First commit of the code for the UCL-led collaboration on Digital Pathology In this code, we use conda and pytorch to uniformize effort. To set up your Python environment:
- Install
conda
orminiconda
for your operating system.
For Linux:
- Create a Conda environment from the
environment.yml
file in the repository root, and activate it:
conda env create --file environment.yml
conda activate DigitalPathologyAI
For Windows:
- Create a Conda environment from the
environment_win.yml
file in the repository root, and activate it:
conda env create --file environment_win.yml
conda activate DigitalPathologyAI
To then set up your file as a module, please use
conda-develop /path/to/DigitalPathologyAI/
The first step to run the different code is to run the TileDataset.sh shell file, and to point it at your directory containing your datafiles
source TileDataset.sh SlideDirectory/
This will, in order, do:
- create a folder (Preprocessing) containing mask, patches, wsi, and stitches
- A folder containing, for each slide, jpg showing the mask separation between tiles and background (mask)

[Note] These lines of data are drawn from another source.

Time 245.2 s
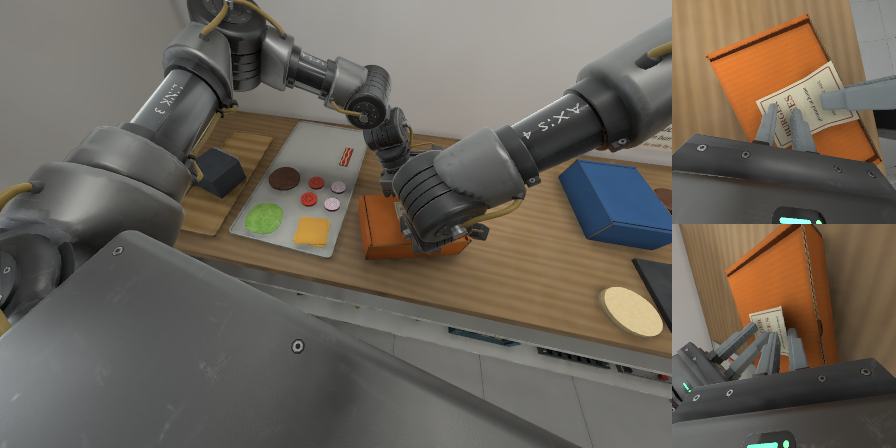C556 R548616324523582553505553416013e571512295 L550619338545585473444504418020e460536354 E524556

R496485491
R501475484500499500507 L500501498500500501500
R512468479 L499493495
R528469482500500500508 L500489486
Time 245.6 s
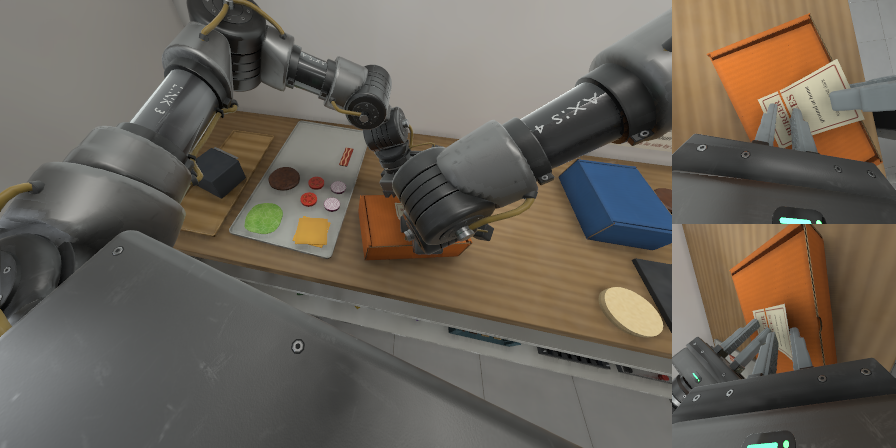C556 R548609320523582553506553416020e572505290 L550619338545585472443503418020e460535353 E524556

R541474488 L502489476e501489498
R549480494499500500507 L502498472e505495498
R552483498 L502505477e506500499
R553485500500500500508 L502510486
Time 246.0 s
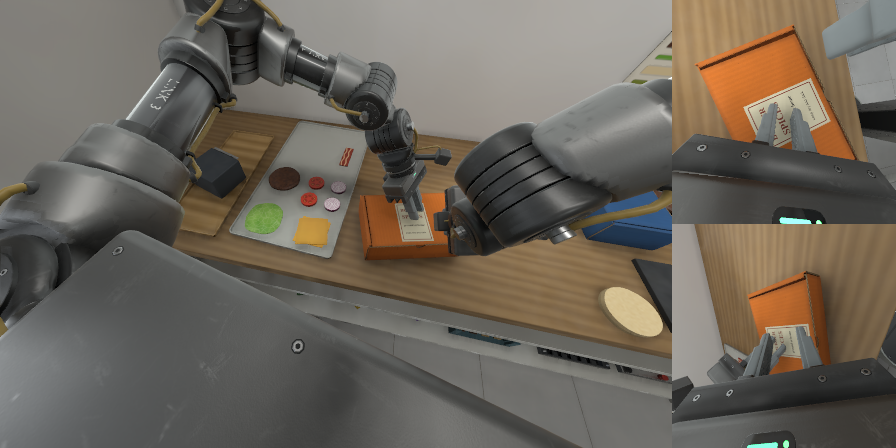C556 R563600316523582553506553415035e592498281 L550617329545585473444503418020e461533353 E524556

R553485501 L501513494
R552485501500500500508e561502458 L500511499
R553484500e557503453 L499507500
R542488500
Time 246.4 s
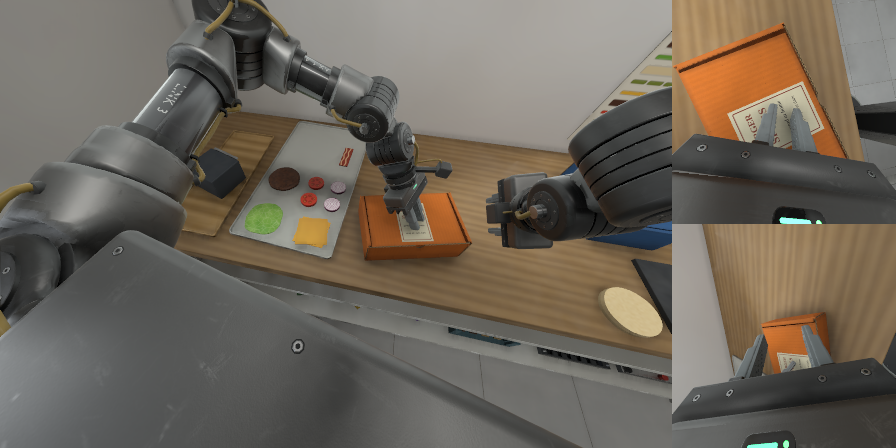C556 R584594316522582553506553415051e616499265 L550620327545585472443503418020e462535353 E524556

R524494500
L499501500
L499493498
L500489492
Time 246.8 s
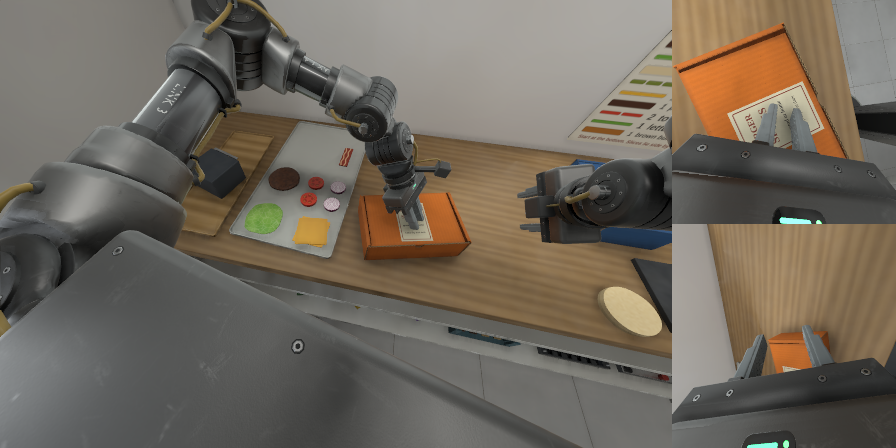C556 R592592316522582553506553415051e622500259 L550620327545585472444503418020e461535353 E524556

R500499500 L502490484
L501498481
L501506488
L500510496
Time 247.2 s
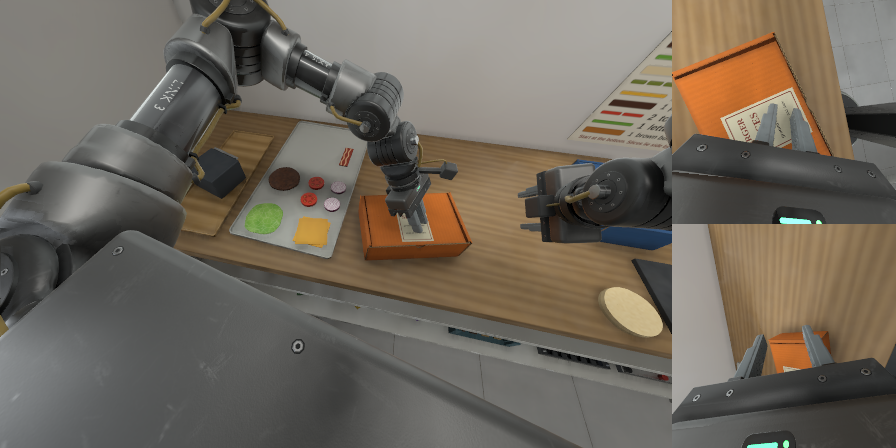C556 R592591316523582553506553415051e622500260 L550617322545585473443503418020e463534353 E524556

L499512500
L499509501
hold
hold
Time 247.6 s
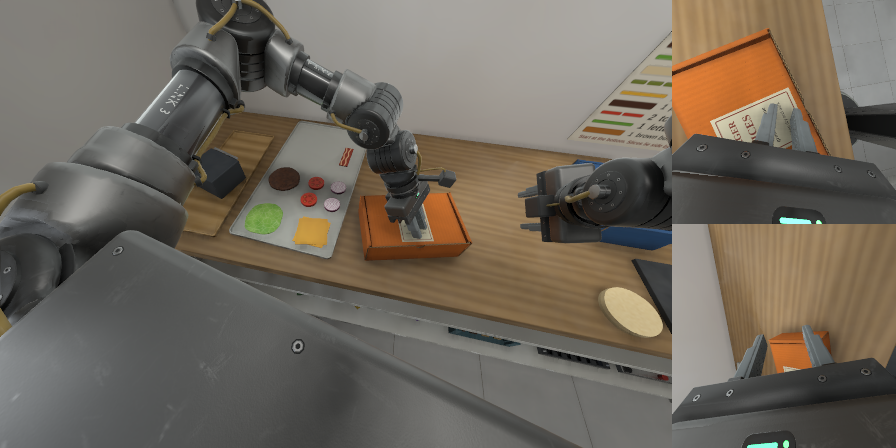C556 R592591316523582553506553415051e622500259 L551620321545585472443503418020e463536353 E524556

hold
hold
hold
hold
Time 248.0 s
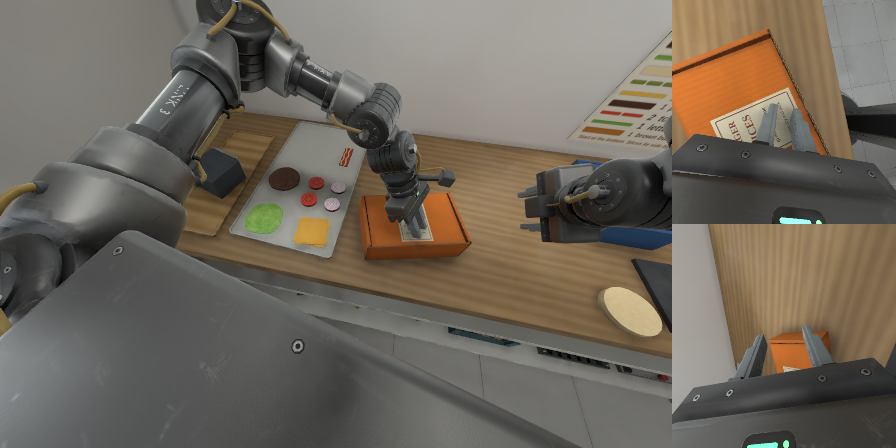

- A folder containing, for each slide, h5 files containgCoords of each tile of interest within each slide (patches)
- A folder containing, for each slide, jpg showing a stitches of individual tiles at low resolution (stitches)
- A folder containing all of the wsi slides (moved there to minimize space usage) (wsi)
- Apply a NN to extract the coords of the patches that are within the tumour and update the patches csv file
The data processing workflow is displayed below, where the tumorous parts in the whole slides images are used as region of interest for developing multiple applications including tumour subtype classification, mitosis detection and unsupervised culstering.
The code has a series of separate goals to fulfill, and thus a modular programming approach is favoured. Preprocessing is shared by all codes and done with the shell file TileDataset.sh. Thereafter, the following blocks are suggested:
- DataLoader : Dataloading should be done using the DataLoader class, which is in the DataLoader subfolder. The class contains both a Data Generator (for inference), and a pytorch Data Module (for training). Important are the keywords arguments dim (dimension of the patch), vis_level (magnification level), and inference (boolean).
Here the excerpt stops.